Containers are generally considered stateless units of computation. Not handling any state keeps them nimble and easy to destroy and recreate at will. While this model is remarkable for most services, it is not a particularly great match for data stores and it may be even worse when it comes to scaled data stores.

It’s true, of course, that state persistence can always be enabled in a container by mounting an external volume. It’s been our experience, however, that this process is not always smooth. Then there’s the issue of performance. Network mounted volumes at the major cloud providers don’t necessarily offer impressive performance (unless you are willing to spend a lot).

On AWS we sometimes had the issue of volumes not mounting smoothly, taking up to a few minutes to get attached to the proper machine and the container residing on it. This is simply unacceptable for a critical system component. If the datastore is not replicated/scaled then you’re without a database for quite a while for no good reason. Replicating and scaling a database using container orchestration isn’t something exactly straightforward and can be a hassle to properly manage in production.

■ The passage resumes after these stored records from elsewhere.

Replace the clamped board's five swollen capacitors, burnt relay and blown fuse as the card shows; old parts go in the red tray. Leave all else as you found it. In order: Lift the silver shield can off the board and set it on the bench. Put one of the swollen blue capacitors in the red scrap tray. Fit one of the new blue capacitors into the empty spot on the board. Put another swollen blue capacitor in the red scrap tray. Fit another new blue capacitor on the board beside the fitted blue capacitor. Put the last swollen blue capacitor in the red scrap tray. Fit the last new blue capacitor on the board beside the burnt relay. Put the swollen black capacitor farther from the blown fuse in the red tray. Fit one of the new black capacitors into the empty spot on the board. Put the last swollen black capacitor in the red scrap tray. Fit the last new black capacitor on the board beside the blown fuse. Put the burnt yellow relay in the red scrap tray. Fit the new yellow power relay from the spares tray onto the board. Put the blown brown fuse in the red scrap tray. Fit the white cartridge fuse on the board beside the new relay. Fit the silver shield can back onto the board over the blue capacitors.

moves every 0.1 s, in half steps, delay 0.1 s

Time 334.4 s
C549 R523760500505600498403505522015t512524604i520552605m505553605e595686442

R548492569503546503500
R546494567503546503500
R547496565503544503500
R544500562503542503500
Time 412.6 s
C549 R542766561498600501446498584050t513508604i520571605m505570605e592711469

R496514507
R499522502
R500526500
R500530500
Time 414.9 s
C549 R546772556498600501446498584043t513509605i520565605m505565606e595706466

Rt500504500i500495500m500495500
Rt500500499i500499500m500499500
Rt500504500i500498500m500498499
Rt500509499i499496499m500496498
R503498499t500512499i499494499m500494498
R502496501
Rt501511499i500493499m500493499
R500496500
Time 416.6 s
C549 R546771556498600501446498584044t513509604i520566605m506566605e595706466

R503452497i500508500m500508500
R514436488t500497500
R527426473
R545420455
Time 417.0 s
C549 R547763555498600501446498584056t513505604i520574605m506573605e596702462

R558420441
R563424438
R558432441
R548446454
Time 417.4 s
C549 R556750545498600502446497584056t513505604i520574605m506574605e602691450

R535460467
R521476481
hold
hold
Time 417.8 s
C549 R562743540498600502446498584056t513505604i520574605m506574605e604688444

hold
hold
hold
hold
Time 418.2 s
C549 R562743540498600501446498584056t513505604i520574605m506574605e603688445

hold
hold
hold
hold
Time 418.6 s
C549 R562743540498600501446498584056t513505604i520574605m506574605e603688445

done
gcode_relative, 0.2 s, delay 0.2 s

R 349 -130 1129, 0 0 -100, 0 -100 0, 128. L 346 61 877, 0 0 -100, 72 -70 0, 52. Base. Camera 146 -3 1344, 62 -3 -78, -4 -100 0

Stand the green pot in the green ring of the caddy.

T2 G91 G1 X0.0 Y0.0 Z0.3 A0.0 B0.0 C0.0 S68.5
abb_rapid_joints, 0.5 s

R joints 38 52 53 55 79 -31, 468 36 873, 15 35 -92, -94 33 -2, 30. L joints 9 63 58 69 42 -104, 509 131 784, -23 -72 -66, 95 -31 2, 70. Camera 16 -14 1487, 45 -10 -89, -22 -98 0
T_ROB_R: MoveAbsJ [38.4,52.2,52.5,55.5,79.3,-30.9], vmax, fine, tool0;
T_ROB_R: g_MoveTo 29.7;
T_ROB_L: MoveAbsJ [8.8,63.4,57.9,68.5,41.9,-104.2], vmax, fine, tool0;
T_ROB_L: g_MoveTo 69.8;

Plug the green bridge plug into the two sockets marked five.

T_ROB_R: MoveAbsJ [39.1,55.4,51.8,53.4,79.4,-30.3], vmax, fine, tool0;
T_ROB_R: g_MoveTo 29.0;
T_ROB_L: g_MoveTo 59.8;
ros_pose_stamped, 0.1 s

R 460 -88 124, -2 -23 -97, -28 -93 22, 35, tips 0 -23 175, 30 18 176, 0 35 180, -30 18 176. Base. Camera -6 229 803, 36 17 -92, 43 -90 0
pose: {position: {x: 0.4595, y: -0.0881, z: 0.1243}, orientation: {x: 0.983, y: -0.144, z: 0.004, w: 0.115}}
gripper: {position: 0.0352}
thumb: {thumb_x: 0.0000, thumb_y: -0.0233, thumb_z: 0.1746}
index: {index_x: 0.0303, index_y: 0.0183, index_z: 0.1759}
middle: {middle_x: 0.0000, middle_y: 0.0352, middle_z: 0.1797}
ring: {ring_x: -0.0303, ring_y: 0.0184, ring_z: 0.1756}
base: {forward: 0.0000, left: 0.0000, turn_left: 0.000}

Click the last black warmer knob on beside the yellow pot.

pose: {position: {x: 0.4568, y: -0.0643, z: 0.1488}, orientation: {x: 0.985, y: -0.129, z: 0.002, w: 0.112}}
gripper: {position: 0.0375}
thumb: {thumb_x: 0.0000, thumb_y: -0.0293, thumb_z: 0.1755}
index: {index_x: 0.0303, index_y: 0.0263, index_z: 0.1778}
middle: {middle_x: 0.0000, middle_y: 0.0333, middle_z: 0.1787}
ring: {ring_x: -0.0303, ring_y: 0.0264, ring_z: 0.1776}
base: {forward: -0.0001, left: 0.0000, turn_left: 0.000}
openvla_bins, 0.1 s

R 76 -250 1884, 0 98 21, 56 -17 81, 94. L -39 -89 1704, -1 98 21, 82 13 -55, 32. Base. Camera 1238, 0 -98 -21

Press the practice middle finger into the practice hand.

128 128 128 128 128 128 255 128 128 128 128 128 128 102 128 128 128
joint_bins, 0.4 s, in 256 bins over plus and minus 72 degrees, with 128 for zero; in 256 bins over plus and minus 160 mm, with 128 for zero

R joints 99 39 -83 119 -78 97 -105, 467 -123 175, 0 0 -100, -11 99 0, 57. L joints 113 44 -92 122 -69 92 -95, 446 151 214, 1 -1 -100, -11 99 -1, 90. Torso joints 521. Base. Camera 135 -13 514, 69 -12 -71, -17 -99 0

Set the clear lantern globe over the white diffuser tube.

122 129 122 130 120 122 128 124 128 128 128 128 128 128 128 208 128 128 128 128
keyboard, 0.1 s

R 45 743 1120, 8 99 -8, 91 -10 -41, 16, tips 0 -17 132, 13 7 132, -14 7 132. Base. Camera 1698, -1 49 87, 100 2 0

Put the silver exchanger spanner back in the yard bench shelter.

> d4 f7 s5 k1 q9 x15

For the sake of simplicity and stability, we’ve elected to keep our data stores on larger separate machines using dedicated SSD drives. We might look into moving data stores to the cluster in the future but for now, we see little advantage in doing it. We are using containerized data stores for some of our temporary testing environments as it makes the whole process of bringing entire environments up and down very simple but we still have ways to go before we are production-ready.